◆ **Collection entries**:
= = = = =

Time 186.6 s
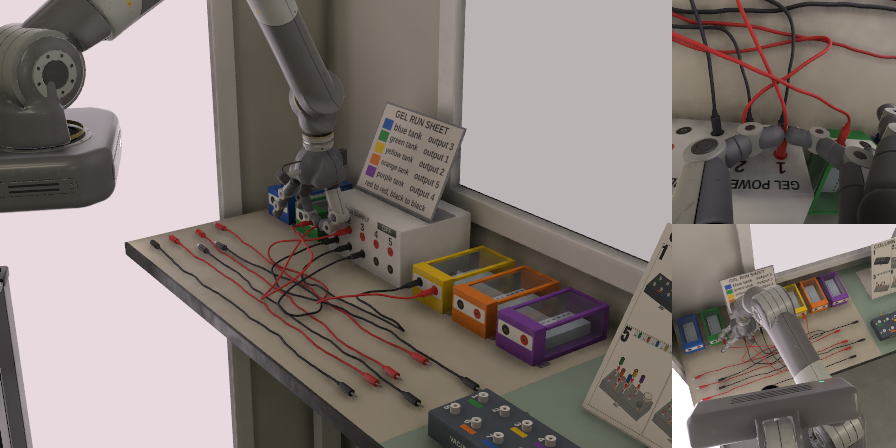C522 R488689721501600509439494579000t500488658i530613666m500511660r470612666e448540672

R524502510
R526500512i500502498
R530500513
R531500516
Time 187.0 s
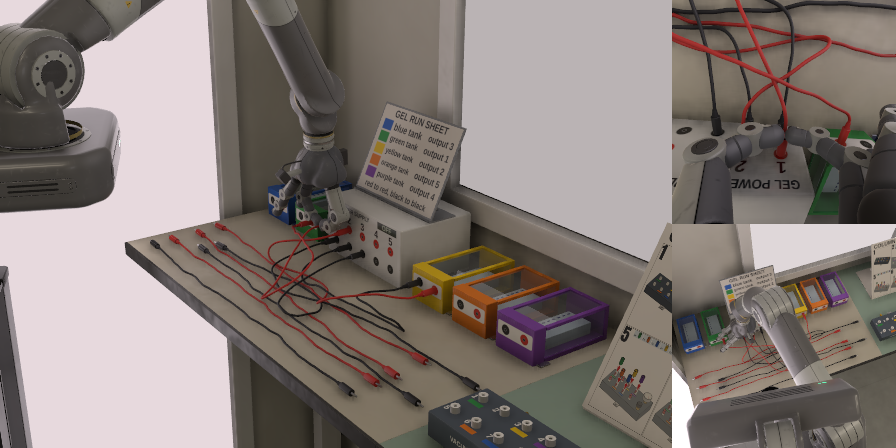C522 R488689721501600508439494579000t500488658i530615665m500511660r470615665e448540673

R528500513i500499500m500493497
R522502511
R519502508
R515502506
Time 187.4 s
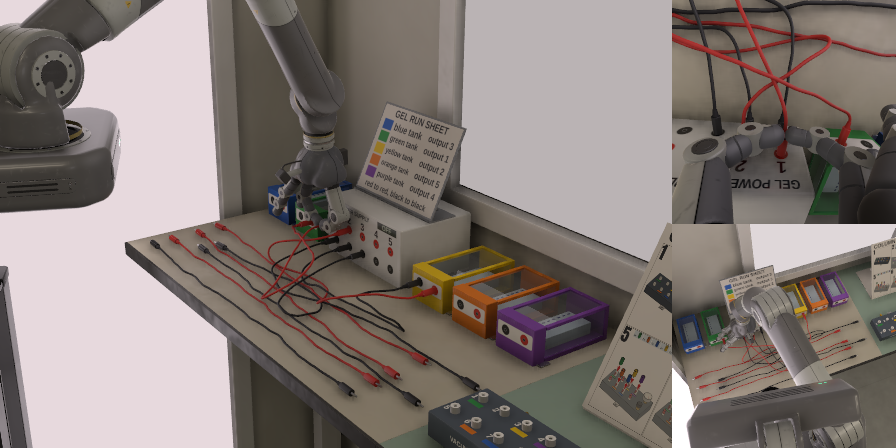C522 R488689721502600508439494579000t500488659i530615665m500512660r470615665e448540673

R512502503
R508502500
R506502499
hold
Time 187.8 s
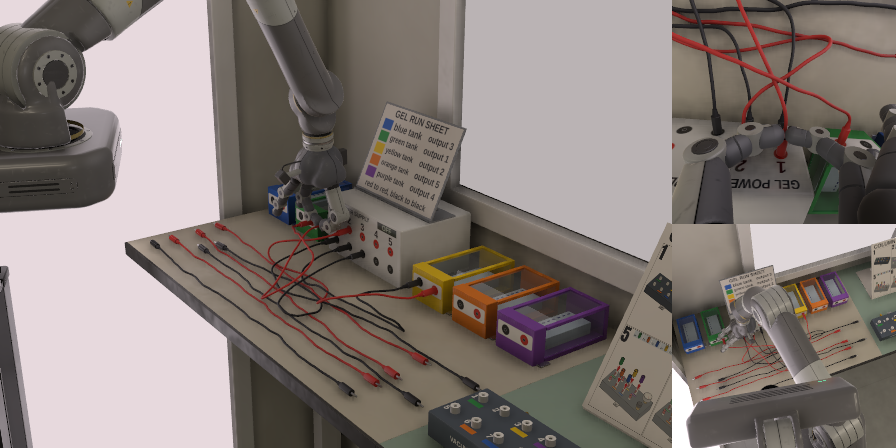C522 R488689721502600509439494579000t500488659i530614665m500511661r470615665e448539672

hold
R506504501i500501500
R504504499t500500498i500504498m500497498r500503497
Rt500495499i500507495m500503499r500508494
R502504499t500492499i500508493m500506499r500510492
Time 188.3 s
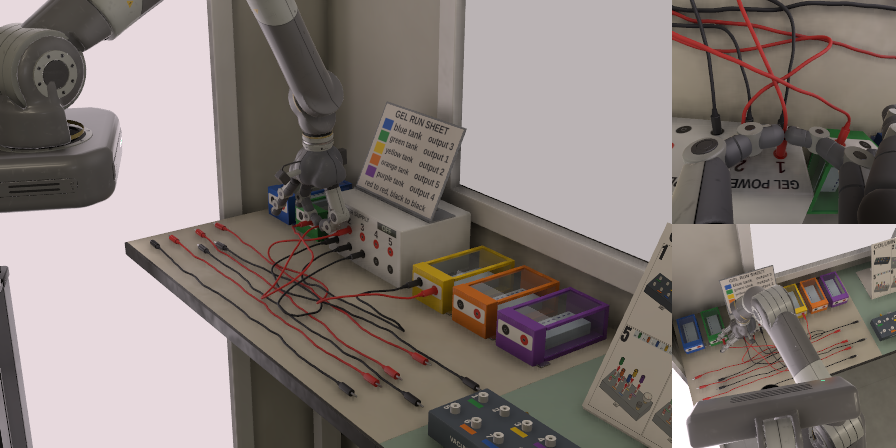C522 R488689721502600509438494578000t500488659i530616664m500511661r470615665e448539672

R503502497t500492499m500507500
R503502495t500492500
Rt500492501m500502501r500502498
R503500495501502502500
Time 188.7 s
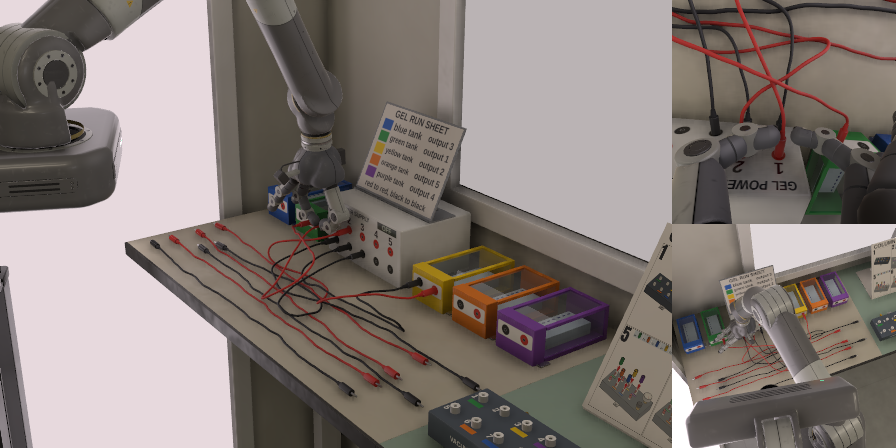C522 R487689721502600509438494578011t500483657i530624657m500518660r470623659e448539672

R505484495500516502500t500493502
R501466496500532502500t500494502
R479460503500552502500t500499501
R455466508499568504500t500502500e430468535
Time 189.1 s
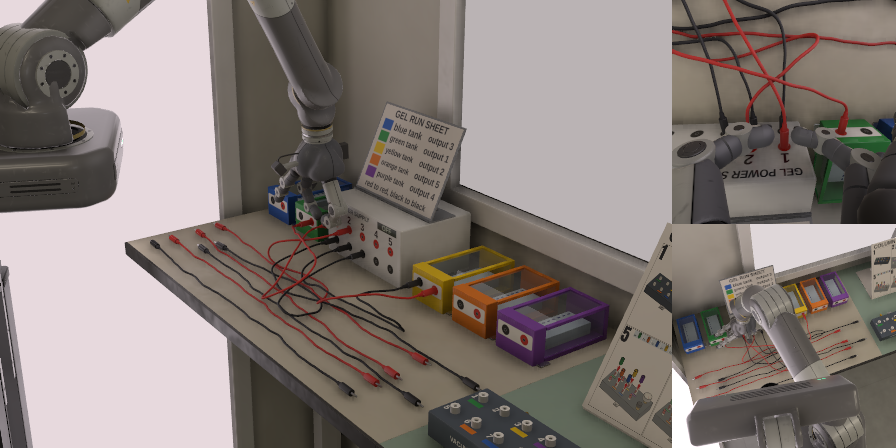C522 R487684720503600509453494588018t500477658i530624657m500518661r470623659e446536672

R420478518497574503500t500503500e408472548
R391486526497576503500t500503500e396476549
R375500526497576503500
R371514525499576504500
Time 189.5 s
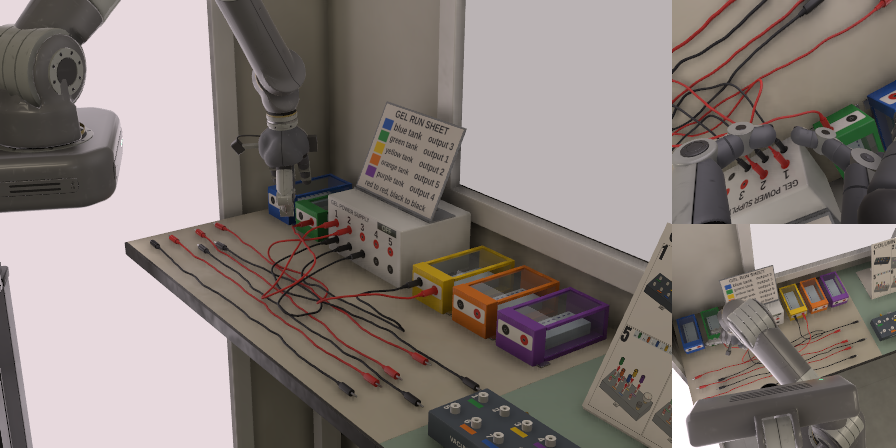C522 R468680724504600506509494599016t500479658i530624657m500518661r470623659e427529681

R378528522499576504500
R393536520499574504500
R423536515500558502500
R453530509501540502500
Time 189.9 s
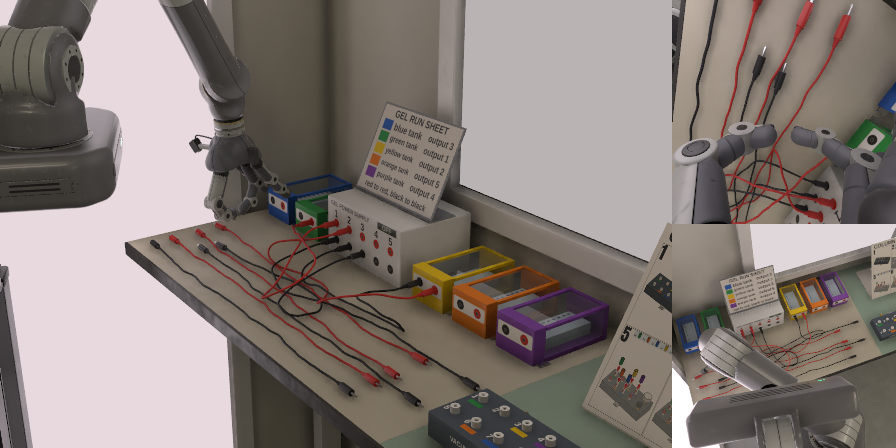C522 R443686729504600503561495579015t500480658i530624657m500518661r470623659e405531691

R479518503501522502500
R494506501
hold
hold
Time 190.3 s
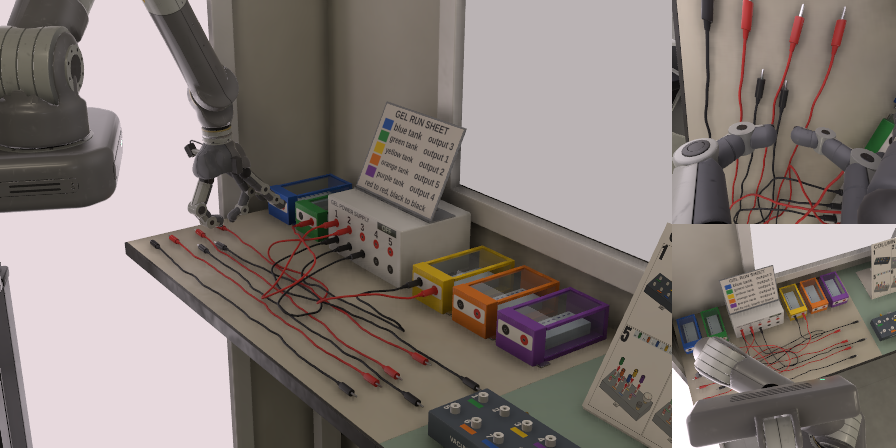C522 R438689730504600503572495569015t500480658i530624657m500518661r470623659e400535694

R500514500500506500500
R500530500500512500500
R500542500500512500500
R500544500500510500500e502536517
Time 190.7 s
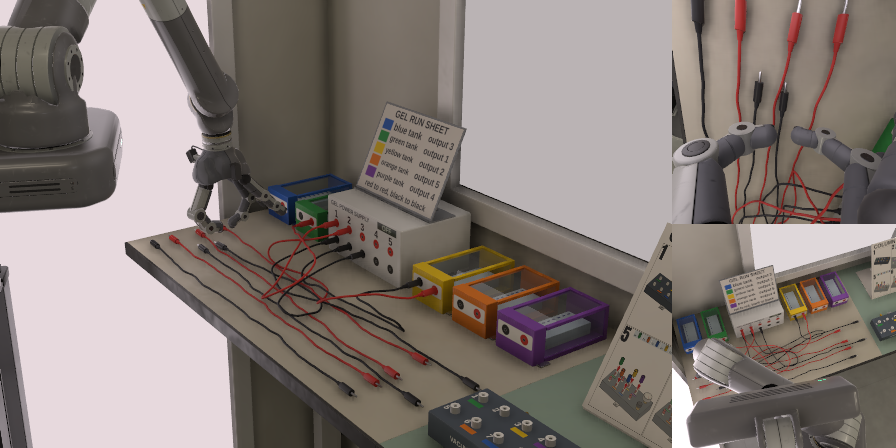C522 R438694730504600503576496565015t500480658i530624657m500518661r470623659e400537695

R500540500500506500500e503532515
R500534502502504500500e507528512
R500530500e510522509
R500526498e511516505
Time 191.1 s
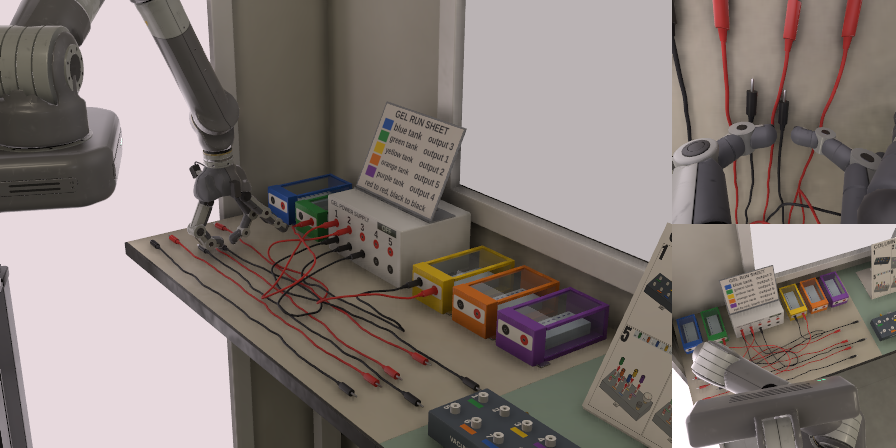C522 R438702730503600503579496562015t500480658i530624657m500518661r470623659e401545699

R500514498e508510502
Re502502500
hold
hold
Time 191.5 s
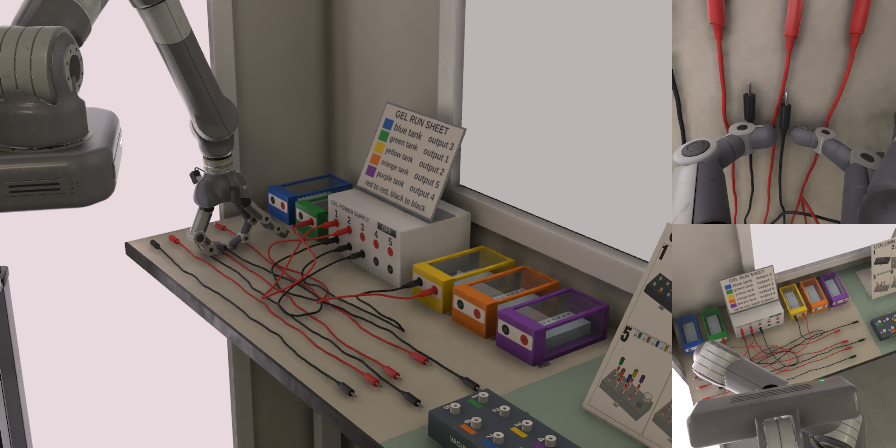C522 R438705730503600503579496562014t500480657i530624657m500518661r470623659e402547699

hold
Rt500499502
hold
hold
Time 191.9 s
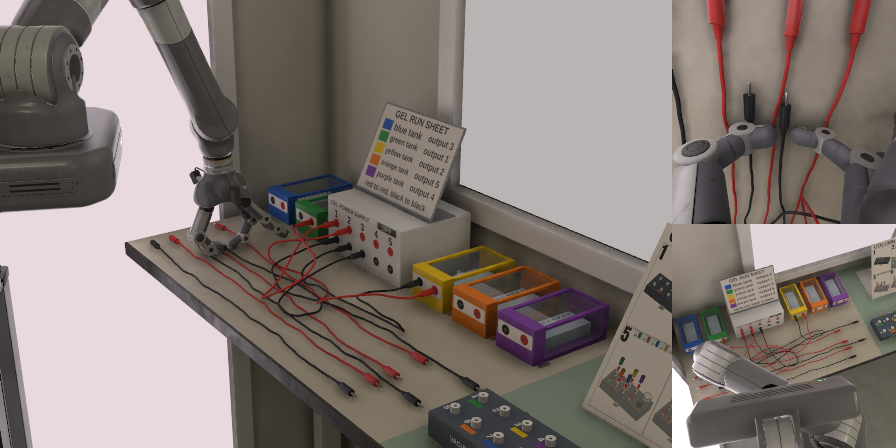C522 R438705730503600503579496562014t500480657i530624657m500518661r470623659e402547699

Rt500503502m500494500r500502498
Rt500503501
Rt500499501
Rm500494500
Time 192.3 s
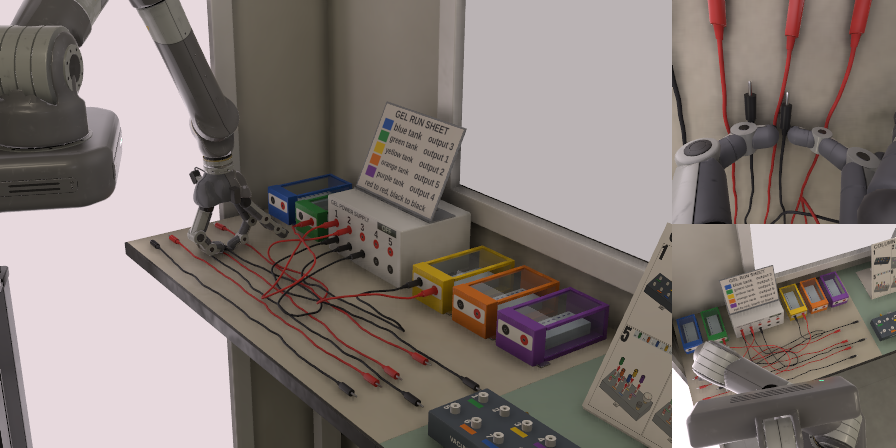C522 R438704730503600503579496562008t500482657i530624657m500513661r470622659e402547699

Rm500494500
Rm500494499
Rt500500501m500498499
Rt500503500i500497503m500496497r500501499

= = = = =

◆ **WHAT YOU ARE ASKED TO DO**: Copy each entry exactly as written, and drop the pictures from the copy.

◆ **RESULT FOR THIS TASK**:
Time 186.6 s
C522 R488689721501600509439494579000t500488658i530613666m500511660r470612666e448540672

R524502510
R526500512i500502498
R530500513
R531500516
Time 187.0 s
C522 R488689721501600508439494579000t500488658i530615665m500511660r470615665e448540673

R528500513i500499500m500493497
R522502511
R519502508
R515502506
Time 187.4 s
C522 R488689721502600508439494579000t500488659i530615665m500512660r470615665e448540673

R512502503
R508502500
R506502499
hold
Time 187.8 s
C522 R488689721502600509439494579000t500488659i530614665m500511661r470615665e448539672

hold
R506504501i500501500
R504504499t500500498i500504498m500497498r500503497
Rt500495499i500507495m500503499r500508494
R502504499t500492499i500508493m500506499r500510492
Time 188.3 s
C522 R488689721502600509438494578000t500488659i530616664m500511661r470615665e448539672

R503502497t500492499m500507500
R503502495t500492500
Rt500492501m500502501r500502498
R503500495501502502500
Time 188.7 s
C522 R487689721502600509438494578011t500483657i530624657m500518660r470623659e448539672

R505484495500516502500t500493502
R501466496500532502500t500494502
R479460503500552502500t500499501
R455466508499568504500t500502500e430468535
Time 189.1 s
C522 R487684720503600509453494588018t500477658i530624657m500518661r470623659e446536672

R420478518497574503500t500503500e408472548
R391486526497576503500t500503500e396476549
R375500526497576503500
R371514525499576504500
Time 189.5 s
C522 R468680724504600506509494599016t500479658i530624657m500518661r470623659e427529681

R378528522499576504500
R393536520499574504500
R423536515500558502500
R453530509501540502500
Time 189.9 s
C522 R443686729504600503561495579015t500480658i530624657m500518661r470623659e405531691

R479518503501522502500
R494506501
hold
hold
Time 190.3 s
C522 R438689730504600503572495569015t500480658i530624657m500518661r470623659e400535694

R500514500500506500500
R500530500500512500500
R500542500500512500500
R500544500500510500500e502536517
Time 190.7 s
C522 R438694730504600503576496565015t500480658i530624657m500518661r470623659e400537695

R500540500500506500500e503532515
R500534502502504500500e507528512
R500530500e510522509
R500526498e511516505
Time 191.1 s
C522 R438702730503600503579496562015t500480658i530624657m500518661r470623659e401545699

R500514498e508510502
Re502502500
hold
hold
Time 191.5 s
C522 R438705730503600503579496562014t500480657i530624657m500518661r470623659e402547699

hold
Rt500499502
hold
hold
Time 191.9 s
C522 R438705730503600503579496562014t500480657i530624657m500518661r470623659e402547699

Rt500503502m500494500r500502498
Rt500503501
Rt500499501
Rm500494500
Time 192.3 s
C522 R438704730503600503579496562008t500482657i530624657m500513661r470622659e402547699

Rm500494500
Rm500494499
Rt500500501m500498499
Rt500503500i500497503m500496497r500501499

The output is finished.